15.3 Right to Non-Discrimination
We will not discriminate against you for exercising your privacy rights.
15.4 Sale of Personal Information
We do not sell your personal information. We have not sold personal information in the preceding 12 months.
15.5 Exercising Your Rights
To exercise your California privacy rights, contact us at privacy@kinswell.app. We will verify your identity before processing your request.
16. European Privacy Rights (GDPR)
If you are in the European Economic Area (EEA), United Kingdom, or Switzerland, you have additional rights under the General Data Protection Regulation (GDPR):
16.1 Legal Basis for Processing
We process your data based on:
- Contract: To provide the Service you requested
- Consent: For optional features and communications
- Legitimate Interests: To improve the Service and ensure security
16.2 Your Rights
- Right of Access: Request a copy of your personal data
- Right to Rectification: Correct inaccurate or incomplete data
- Right to Erasure: Request deletion of your data ("right to be forgotten")

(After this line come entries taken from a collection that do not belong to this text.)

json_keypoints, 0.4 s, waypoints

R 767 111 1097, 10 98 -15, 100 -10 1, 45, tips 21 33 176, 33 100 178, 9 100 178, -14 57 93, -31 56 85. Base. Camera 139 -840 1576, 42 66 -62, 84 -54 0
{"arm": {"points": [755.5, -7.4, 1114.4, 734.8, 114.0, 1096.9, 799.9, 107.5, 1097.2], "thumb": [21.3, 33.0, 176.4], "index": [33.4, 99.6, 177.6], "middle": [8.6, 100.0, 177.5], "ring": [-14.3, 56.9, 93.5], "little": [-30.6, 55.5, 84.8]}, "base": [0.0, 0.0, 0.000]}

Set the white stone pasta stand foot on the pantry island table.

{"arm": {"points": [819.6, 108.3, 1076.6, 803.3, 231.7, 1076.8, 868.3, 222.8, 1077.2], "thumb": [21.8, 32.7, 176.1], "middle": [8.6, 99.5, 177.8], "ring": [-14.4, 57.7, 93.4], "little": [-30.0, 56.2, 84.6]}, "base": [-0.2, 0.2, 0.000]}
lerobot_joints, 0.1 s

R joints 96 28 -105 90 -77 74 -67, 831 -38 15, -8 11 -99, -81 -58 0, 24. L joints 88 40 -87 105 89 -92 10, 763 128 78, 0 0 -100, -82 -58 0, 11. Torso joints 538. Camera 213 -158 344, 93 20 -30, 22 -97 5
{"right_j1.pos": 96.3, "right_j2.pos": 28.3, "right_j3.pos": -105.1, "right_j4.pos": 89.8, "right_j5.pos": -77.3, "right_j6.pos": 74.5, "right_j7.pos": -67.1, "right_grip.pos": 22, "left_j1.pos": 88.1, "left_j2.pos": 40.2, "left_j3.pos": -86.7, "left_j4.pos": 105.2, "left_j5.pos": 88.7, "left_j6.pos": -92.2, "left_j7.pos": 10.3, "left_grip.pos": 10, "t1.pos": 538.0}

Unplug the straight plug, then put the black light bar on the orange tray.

- Right to Restrict Processing: Limit how we use your data
- Right to Data Portability: Receive your data in a portable format
- Right to Object: Object to processing based on legitimate interests
- Right to Withdraw Consent: Withdraw consent at any time
16.3 Data Protection Authority
You have the right to lodge a complaint with a supervisory authority in your country of residence if you believe our processing of your data violates applicable law.
16.4 Contact for GDPR Inquiries
For GDPR-related requests, contact us at privacy@kinswell.app.
17. Contact Information
If you have questions, concerns, or requests regarding this Privacy Policy or our data practices, please contact us:
Kinswell
Privacy Inquiries:
Email: privacy@kinswell.app
General Support:
Email: support@kinswell.app
We will respond to your inquiry within 30 days.
18. Summary of Key Points
| Topic | Summary |
|---|---|
| What we collect | Account info, family member profiles, medications, health episodes, appointments |
| How we use it | To provide and improve the Service, communicate with you, ensure security |
| What we DON'T do | Sell your data, share with advertisers, use for targeted ads |
| Who we share with | Only essential service providers (database, payments, email) |
| Your rights | Access, export, correct, and delete your data |
| Security | Encryption, secure authentication, row-level security |
| Data location | United States (Supabase servers) |
| Contact | privacy@kinswell.app |
This Privacy Policy was last updated on December 7, 2025.